Chronifizierung vermeiden

15.06.2016  09:05 Uhr

Von Ulrike Viegener / Kreuzschmerzen müssen differenziert behandelt werden. Zum einen gilt es, Erkrankungen wie Bandscheibenvorfälle von nicht spezifischen Kreuzschmerzen zu unterscheiden. Zum anderen müssen Patienten mit einem hohen Chronifizierungspotenzial identifiziert werden.
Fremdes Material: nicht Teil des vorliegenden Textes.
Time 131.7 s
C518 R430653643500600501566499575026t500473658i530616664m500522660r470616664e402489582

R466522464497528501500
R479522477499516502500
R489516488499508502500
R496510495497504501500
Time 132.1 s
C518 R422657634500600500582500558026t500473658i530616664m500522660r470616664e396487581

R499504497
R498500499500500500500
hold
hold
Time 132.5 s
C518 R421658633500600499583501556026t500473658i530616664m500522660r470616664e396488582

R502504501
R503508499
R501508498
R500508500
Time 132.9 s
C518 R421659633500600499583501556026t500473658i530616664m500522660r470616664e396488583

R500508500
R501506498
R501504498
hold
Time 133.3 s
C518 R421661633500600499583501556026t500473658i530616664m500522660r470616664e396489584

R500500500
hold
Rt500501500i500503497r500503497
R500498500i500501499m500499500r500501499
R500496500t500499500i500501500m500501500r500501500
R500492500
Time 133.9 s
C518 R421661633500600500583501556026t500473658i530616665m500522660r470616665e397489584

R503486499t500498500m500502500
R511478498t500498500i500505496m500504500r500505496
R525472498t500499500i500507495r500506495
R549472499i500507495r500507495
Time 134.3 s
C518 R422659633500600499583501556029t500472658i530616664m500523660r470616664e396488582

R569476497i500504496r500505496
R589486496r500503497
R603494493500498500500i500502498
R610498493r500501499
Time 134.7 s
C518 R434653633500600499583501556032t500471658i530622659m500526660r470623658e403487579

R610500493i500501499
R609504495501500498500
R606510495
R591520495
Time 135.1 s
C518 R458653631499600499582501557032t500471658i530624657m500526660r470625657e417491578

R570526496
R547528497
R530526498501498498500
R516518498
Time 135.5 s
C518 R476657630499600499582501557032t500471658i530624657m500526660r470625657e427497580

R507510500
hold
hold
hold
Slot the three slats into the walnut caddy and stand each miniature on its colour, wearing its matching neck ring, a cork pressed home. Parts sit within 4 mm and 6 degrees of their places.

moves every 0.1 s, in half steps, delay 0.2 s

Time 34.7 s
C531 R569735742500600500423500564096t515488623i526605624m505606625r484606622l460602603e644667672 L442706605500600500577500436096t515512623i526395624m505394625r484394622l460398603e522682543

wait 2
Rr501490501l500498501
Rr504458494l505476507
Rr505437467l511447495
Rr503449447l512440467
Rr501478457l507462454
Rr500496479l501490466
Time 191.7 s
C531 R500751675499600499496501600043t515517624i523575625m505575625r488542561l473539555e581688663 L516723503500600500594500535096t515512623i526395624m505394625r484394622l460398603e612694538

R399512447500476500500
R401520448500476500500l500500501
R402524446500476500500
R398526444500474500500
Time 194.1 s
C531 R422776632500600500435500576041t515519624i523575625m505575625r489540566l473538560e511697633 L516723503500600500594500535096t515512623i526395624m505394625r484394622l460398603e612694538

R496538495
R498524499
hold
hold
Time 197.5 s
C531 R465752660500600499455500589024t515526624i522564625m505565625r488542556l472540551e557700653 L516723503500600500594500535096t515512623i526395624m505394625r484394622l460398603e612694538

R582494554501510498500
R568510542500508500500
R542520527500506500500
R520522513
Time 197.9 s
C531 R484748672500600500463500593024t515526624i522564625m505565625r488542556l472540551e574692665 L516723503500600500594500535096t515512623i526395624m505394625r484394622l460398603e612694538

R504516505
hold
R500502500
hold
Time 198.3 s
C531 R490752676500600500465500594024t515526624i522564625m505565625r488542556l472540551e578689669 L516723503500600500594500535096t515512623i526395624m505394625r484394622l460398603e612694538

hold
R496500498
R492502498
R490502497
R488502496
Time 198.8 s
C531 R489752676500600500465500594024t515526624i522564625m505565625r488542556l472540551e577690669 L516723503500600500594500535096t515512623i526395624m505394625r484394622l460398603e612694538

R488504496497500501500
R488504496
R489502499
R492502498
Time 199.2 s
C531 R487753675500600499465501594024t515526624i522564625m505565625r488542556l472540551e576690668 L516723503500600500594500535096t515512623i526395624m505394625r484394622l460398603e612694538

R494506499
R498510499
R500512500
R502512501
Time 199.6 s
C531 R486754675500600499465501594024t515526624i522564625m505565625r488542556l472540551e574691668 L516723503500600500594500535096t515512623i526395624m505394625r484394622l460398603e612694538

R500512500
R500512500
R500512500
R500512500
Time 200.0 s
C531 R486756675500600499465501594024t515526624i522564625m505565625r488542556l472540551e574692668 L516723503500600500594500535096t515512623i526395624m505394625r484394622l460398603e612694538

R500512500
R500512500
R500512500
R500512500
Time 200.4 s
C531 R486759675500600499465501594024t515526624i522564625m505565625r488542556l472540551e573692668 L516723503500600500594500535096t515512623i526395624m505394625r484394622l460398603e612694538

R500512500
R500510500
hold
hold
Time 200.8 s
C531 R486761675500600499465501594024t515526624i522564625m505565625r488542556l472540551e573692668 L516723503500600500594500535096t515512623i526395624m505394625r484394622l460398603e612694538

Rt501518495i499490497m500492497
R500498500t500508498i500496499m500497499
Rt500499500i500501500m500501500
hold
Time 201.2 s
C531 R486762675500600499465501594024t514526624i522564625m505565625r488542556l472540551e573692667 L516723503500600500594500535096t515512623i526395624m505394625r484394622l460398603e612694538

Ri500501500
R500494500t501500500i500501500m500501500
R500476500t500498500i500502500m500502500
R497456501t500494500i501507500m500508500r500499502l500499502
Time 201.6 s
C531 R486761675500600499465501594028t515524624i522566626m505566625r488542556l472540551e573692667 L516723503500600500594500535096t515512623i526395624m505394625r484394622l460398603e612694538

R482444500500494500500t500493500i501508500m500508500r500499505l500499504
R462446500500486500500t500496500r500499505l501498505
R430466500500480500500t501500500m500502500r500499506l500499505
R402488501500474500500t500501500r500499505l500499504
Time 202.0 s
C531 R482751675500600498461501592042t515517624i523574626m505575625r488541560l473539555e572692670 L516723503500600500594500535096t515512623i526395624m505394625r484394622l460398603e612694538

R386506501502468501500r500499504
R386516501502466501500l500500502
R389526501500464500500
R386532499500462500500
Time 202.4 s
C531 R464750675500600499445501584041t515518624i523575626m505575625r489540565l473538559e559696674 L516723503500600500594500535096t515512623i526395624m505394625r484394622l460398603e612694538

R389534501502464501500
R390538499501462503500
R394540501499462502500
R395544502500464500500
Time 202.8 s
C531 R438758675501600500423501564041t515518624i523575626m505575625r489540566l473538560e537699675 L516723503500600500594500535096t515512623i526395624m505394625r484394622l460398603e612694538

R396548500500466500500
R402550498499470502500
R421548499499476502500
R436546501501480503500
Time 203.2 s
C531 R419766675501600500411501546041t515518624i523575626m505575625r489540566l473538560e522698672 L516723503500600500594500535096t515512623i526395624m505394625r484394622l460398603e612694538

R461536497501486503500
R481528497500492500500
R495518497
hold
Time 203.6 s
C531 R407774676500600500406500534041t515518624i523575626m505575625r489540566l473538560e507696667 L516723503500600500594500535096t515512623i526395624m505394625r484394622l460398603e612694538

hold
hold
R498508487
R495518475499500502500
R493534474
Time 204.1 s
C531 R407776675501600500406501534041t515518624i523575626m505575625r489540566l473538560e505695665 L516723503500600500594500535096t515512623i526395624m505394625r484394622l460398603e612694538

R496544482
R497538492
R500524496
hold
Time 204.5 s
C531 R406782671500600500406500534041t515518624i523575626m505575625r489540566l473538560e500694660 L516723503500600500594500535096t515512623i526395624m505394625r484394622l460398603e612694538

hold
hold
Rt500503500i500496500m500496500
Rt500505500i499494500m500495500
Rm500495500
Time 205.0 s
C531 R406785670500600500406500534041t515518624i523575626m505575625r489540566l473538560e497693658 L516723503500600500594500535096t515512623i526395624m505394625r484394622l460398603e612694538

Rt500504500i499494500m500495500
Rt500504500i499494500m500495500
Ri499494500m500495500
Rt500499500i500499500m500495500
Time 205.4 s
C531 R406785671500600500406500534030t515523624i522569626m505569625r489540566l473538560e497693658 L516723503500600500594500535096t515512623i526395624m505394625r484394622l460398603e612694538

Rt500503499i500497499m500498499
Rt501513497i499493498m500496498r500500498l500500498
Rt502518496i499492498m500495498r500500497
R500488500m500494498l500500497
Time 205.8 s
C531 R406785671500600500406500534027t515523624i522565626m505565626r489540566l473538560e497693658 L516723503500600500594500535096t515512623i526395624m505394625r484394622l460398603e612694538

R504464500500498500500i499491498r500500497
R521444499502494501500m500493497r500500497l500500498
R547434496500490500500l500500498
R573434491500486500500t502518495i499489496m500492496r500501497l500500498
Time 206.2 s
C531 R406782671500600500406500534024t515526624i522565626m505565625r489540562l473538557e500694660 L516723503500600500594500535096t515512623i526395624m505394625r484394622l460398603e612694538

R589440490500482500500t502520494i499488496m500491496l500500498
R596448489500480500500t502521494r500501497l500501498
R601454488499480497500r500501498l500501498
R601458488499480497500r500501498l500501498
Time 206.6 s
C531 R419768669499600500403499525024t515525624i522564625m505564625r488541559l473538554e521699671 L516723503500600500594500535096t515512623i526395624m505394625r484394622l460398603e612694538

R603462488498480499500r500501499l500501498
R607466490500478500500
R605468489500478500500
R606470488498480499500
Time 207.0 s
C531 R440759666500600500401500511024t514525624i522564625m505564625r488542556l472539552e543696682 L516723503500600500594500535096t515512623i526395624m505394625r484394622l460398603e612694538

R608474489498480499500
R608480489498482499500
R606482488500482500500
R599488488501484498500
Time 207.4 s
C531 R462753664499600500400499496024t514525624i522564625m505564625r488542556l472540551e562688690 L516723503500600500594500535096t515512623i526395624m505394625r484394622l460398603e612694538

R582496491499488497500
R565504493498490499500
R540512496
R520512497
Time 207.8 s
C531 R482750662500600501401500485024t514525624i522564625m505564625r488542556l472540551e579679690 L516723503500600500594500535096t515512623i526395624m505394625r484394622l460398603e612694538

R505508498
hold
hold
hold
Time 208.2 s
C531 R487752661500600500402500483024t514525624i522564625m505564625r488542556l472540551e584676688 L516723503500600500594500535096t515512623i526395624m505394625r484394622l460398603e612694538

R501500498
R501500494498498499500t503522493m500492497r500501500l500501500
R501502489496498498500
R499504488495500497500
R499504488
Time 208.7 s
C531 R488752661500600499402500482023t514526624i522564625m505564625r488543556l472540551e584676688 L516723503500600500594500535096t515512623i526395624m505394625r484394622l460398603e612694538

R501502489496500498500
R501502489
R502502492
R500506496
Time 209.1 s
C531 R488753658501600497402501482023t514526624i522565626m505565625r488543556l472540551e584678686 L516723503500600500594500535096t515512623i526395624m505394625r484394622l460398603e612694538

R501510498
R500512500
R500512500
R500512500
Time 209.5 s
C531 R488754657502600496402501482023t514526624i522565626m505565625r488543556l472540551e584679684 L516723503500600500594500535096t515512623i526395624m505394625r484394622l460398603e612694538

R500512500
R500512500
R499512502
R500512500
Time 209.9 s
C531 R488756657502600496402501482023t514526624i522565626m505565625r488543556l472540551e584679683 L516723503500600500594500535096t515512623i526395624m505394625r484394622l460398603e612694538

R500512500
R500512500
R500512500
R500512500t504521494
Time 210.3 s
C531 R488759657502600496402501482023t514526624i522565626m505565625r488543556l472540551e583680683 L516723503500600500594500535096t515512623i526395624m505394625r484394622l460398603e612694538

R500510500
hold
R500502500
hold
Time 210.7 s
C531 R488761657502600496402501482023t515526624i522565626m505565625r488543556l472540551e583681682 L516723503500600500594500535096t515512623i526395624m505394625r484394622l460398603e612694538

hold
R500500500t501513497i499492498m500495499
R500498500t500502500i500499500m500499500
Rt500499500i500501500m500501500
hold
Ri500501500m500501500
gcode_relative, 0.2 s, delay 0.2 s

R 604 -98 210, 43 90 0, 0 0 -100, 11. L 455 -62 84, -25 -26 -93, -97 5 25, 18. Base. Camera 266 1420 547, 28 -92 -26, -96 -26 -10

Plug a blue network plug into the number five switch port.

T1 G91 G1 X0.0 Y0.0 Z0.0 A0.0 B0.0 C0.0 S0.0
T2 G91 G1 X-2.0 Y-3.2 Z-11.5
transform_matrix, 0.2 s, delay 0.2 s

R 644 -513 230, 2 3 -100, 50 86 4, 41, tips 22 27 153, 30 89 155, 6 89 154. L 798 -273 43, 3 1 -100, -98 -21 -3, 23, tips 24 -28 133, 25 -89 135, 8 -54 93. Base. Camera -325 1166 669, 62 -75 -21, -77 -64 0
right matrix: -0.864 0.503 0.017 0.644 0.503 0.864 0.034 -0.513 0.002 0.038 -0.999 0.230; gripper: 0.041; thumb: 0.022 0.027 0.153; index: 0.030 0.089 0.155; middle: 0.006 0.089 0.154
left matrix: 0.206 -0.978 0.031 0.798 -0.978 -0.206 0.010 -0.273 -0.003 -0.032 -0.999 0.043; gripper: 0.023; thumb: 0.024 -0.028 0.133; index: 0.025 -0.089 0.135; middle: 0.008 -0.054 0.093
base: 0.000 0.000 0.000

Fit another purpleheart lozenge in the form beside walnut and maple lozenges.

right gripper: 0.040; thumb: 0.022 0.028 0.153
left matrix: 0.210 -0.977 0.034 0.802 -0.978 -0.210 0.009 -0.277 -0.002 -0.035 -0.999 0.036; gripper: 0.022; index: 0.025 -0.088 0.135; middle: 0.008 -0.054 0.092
Bei der Behandlung von Kreuzschmerzen hat sich das diagnostische Konzept der sogenannten roten Fahnen (red flags) und gelben Fahnen (yellow flags) bewährt. Erstere markieren Symptome, die für eine gravierende, potenziell gefährliche Ursache sprechen. Letztere kennzeichnen Faktoren, die es wahrscheinlich machen, dass es im weiteren Verlauf zu einer Chronifizierung der Kreuzschmerzen kommt. In der Praxis habe sich dieses einfache und dabei leistungsstarke Konzept allerdings noch nicht flächendeckend durchgesetzt, beklagen die Autoren der Nationalen Versorgungsleitlinie Kreuzschmerzen.

Rote Fahnen sind Warnhinweise auf spezifische Ursachen mit oft dringendem Handlungsbedarf, speziell Bandscheibenvorfälle, Frakturen, Tumorerkrankungen oder Infektionen. Dazu zählen ein Ausstrahlen der Schmerzen in die unteren Extremitäten, Gefühlsstörungen, Lähmungen, Entleerungsstörungen von Blase und Mastdarm, Zunahme der Schmerzen in Rückenlage und starker nächtlicher Schmerz. Sind solche red flags nicht vorhanden, werden die Beschwerden als nicht spezifische Kreuzschmerzen klassifiziert.

 

Multimodale Therapie

 

Patienten mit akuten nicht spezifischen Kreuzschmerzen sollten grundsätzlich auf gelbe Fahnen, also Anzeichen eines erhöhten Chronifizierungsrisikos, untersucht werden. Das gilt vor allem dann, wenn die Beschwerden trotz adäquater Therapie länger als vier Wochen andauern. Bestehen sie länger als zwölf Wochen, liegt definitionsgemäß ein chronischer Kreuzschmerz vor.

 

Ziel muss sein, Patienten mit hohem Chronifizierungsrisiko frühzeitig einer multimodalen Therapie zuzuführen. In dieser Hinsicht können Beobachtungen des Apothekenteams hilfreich sein: Wenn jemand wiederholt nach rezeptfreien Arzneimitteln gegen Rückenschmerzen verlangt, sollte ihm ein Arztbesuch nahegelegt oder Kontakt zum Hausarzt aufgenommen werden.

 

Die multimodale Behandlung, die bei chronischen Kreuzschmerzen oder hohem Chronifizierungspotenzial zum Einsatz kommen sollte, bindet die Patienten aktiv ein. Entsprechende Konzepte sind gut validiert. Die Pa­tienten lernen, eine größtmögliche Mobilität und Selbstständigkeit zu bewahren oder zurückzugewinnen. Außerdem werden sie motiviert, Risiko­faktoren wie Adipositas abzubauen. Auch die psychosoziale Situa­tion der Betroffenen wird genauer unter die Lupe genommen, um negative Einflüsse zu korrigieren. Depressive Verstimmungen zum Beispiel schaukeln sich mit dem Schmerz wechselseitig auf, und auch ungünstige Bedingungen am Arbeitsplatz haben sich als Risikofaktor für eine Chronifizierung von Kreuzschmerzen erwiesen.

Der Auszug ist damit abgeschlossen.